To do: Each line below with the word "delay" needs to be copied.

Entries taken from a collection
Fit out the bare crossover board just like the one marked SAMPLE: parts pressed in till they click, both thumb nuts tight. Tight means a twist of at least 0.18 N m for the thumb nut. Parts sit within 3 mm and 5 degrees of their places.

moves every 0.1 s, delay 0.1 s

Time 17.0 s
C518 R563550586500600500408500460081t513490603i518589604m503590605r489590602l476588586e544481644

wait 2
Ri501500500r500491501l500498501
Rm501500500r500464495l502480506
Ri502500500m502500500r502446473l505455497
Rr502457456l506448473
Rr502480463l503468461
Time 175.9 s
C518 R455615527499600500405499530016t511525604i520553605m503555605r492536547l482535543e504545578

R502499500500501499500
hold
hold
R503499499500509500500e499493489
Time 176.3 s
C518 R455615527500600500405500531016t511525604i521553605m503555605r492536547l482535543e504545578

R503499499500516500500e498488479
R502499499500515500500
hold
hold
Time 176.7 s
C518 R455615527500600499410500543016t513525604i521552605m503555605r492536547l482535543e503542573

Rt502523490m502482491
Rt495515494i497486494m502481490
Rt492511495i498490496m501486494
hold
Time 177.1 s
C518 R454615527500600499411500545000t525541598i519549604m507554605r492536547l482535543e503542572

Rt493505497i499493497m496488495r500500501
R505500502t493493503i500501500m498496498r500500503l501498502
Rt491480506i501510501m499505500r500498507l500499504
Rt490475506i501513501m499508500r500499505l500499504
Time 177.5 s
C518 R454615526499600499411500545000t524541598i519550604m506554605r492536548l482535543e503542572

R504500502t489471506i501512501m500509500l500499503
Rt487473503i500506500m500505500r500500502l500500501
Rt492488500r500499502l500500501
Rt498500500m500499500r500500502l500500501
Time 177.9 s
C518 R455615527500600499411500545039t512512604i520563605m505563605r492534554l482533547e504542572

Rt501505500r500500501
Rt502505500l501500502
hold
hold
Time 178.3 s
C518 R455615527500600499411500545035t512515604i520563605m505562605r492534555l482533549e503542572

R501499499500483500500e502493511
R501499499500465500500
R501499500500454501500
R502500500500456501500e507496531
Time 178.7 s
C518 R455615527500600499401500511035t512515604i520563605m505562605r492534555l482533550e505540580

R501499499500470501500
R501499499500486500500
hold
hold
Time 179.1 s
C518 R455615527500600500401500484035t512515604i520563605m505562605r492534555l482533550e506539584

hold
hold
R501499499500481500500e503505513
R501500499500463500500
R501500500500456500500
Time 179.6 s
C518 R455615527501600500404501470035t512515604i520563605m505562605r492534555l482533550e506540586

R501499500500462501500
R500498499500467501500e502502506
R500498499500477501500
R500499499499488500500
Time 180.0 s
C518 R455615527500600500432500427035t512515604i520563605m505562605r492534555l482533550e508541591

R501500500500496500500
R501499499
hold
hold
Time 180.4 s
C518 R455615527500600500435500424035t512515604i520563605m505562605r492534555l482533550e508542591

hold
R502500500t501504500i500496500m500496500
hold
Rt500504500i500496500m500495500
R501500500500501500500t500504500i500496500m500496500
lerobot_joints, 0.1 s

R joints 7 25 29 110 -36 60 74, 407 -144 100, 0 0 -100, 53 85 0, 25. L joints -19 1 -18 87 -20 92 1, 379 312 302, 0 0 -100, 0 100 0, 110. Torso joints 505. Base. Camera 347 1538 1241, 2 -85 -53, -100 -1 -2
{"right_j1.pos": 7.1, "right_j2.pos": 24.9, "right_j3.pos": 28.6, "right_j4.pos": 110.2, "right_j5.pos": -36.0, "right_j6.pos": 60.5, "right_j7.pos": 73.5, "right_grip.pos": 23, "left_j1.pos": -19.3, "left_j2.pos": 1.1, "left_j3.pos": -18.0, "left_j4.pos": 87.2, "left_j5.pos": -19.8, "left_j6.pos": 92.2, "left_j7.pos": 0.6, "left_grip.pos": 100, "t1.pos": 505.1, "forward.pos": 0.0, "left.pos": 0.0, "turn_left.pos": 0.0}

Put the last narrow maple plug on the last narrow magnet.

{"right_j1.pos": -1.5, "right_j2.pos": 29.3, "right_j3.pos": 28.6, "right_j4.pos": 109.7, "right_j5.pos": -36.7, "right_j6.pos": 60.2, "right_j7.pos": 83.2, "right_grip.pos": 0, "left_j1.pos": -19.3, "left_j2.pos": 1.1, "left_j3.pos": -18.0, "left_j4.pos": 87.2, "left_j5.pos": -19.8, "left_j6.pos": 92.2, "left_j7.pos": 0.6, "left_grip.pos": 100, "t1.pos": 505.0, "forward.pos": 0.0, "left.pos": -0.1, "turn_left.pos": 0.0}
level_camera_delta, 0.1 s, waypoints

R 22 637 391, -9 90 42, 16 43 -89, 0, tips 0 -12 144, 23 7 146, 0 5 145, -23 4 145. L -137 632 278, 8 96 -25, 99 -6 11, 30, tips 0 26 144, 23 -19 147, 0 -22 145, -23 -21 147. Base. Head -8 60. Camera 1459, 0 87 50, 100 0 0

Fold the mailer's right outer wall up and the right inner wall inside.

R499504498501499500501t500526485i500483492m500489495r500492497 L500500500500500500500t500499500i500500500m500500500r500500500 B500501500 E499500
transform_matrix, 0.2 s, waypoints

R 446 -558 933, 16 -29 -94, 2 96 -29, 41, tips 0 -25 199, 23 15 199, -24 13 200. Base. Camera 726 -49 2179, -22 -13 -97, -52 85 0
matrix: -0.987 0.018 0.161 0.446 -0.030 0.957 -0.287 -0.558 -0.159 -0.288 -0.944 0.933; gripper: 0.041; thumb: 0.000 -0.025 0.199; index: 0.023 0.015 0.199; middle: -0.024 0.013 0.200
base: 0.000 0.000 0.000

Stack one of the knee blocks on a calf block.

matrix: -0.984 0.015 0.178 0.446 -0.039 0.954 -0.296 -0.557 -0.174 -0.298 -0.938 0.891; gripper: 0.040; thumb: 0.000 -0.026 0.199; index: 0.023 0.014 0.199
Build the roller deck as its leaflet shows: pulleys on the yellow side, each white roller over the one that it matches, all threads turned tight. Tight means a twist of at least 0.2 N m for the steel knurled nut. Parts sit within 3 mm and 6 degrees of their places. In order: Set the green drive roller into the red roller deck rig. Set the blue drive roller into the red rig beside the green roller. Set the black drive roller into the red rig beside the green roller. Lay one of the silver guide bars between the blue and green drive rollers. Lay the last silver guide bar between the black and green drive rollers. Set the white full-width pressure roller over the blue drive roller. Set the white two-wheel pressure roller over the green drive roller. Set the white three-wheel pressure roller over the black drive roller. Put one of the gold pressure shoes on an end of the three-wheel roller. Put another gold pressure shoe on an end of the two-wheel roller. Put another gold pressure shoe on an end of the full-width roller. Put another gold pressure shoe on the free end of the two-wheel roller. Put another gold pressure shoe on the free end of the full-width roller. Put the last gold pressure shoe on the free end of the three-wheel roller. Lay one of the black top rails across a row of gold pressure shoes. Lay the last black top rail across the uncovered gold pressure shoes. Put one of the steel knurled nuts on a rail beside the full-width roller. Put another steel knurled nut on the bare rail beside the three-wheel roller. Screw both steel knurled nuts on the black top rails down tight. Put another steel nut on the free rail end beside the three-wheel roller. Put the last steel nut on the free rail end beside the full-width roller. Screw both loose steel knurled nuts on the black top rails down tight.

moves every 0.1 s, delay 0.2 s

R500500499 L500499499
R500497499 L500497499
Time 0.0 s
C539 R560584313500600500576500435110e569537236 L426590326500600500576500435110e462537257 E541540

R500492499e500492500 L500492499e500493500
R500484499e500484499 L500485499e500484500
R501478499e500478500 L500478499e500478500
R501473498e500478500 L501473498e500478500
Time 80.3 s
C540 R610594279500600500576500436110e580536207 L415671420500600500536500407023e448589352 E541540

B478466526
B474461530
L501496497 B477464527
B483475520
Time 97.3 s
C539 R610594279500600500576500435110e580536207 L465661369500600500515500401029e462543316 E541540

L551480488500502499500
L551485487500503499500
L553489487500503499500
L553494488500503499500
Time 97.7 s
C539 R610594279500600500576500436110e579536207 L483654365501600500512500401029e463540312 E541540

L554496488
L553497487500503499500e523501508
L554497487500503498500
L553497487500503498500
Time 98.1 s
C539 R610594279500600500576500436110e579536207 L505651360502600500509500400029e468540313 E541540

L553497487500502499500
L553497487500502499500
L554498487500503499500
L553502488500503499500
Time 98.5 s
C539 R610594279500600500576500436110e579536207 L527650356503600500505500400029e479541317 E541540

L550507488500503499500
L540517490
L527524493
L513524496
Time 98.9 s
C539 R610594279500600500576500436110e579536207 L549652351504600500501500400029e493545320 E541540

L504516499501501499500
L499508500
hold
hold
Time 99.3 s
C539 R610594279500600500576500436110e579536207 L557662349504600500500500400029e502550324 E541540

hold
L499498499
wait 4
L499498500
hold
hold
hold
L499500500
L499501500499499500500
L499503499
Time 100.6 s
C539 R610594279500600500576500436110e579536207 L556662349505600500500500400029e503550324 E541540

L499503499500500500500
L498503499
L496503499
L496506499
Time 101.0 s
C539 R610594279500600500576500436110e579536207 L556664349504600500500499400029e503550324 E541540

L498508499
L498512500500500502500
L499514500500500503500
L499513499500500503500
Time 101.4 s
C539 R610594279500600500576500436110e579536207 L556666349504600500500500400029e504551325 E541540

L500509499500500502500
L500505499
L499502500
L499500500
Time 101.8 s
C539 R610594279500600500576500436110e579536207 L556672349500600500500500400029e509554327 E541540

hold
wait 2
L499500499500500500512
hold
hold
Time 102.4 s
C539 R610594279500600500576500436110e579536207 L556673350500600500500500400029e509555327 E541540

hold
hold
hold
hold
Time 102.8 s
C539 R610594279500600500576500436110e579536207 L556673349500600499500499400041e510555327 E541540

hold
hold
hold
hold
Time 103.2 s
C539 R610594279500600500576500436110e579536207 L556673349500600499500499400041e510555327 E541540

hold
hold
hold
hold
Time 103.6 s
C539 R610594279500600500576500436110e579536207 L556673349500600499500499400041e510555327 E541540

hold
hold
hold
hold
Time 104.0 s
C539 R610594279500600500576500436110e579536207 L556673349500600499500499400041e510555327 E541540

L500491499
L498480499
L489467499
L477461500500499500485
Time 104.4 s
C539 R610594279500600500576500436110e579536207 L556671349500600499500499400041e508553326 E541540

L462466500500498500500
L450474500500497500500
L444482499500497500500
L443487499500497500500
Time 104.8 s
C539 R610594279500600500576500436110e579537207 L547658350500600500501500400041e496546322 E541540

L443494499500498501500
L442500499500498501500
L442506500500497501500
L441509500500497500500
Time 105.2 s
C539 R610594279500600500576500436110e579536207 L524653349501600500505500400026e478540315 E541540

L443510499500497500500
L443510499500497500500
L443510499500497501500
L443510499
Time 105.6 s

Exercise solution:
moves every 0.1 s, delay 0.1 s
moves every 0.1 s, delay 0.2 s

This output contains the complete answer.